Lehmann Martin, Lichtner Gregor, Klenz Haider, Schmoranzer Jan
Leibniz Institut für Molekulare Pharmakologie (FMP) & Freie Universität Berlin, Robert-Roessle-Straße 10, 13125, Berlin, Germany.
J Biophotonics. 2016 Jan;9(1-2):161-70. doi: 10.1002/jbio.201500119. Epub 2015 May 13.
Precise multicolor single molecule localization-based microscopy (SMLM) requires bright probes with compatible photo-chemical and spectral properties to resolve distinct molecular species at the nanoscale. The accuracy of multicolor SMLM is further challenged by color channel crosstalk and chromatic alignment errors. These constrains limit the applicability of known reversibly switchable organic dyes for optimized multicolor SMLM. Here, we tested 28 commercially available dyes for their suitability to super-resolve a known cellular nanostructure. We identified eight novel dyes in different spectral regimes that enable high quality dSTORM imaging. Among those, the spectrally close dyes CF647 and CF680 comprise an optimal dye pair for spectral demixing-based, registration free multicolor dSTORM with low crosstalk. Combining this dye pair with the separately excited CF568 we performed 3-color dSTORM to image the relative nanoscale distribution of components of the endocytic machinery and the cytoskeleton.

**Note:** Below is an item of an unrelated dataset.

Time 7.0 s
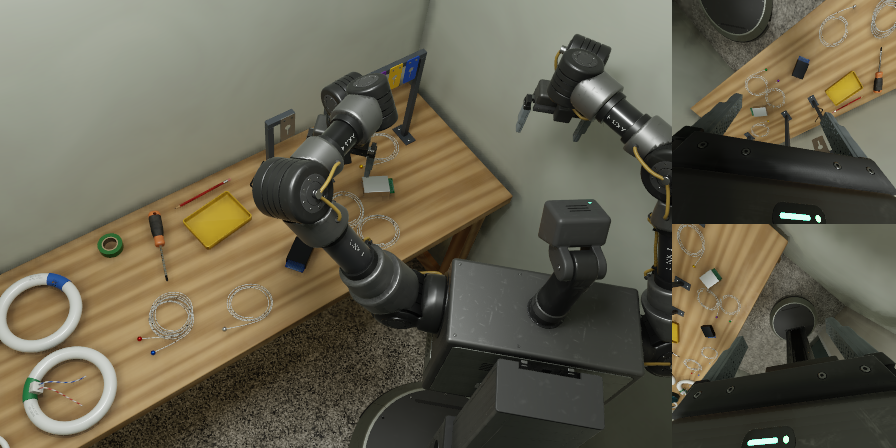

精确的基于多色单分子定位的显微镜技术(SMLM)需要具有兼容光化学和光谱特性的明亮探针,以便在纳米尺度上分辨不同的分子种类。多色SMLM的准确性还受到颜色通道串扰和色差对准误差的挑战。这些限制限制了已知的可逆切换有机染料在优化多色SMLM中的适用性。在这里,我们测试了28种市售染料对超分辨已知细胞纳米结构的适用性。我们在不同光谱区域中鉴定出八种新型染料,可实现高质量的dSTORM成像。其中,光谱相近的染料CF647和CF680构成了一对最佳染料,用于基于光谱解混的、无配准的多色dSTORM,且串扰较低。将这对染料与单独激发的CF568相结合,我们进行了三色dSTORM成像,以观察内吞机制和细胞骨架成分的相对纳米级分布。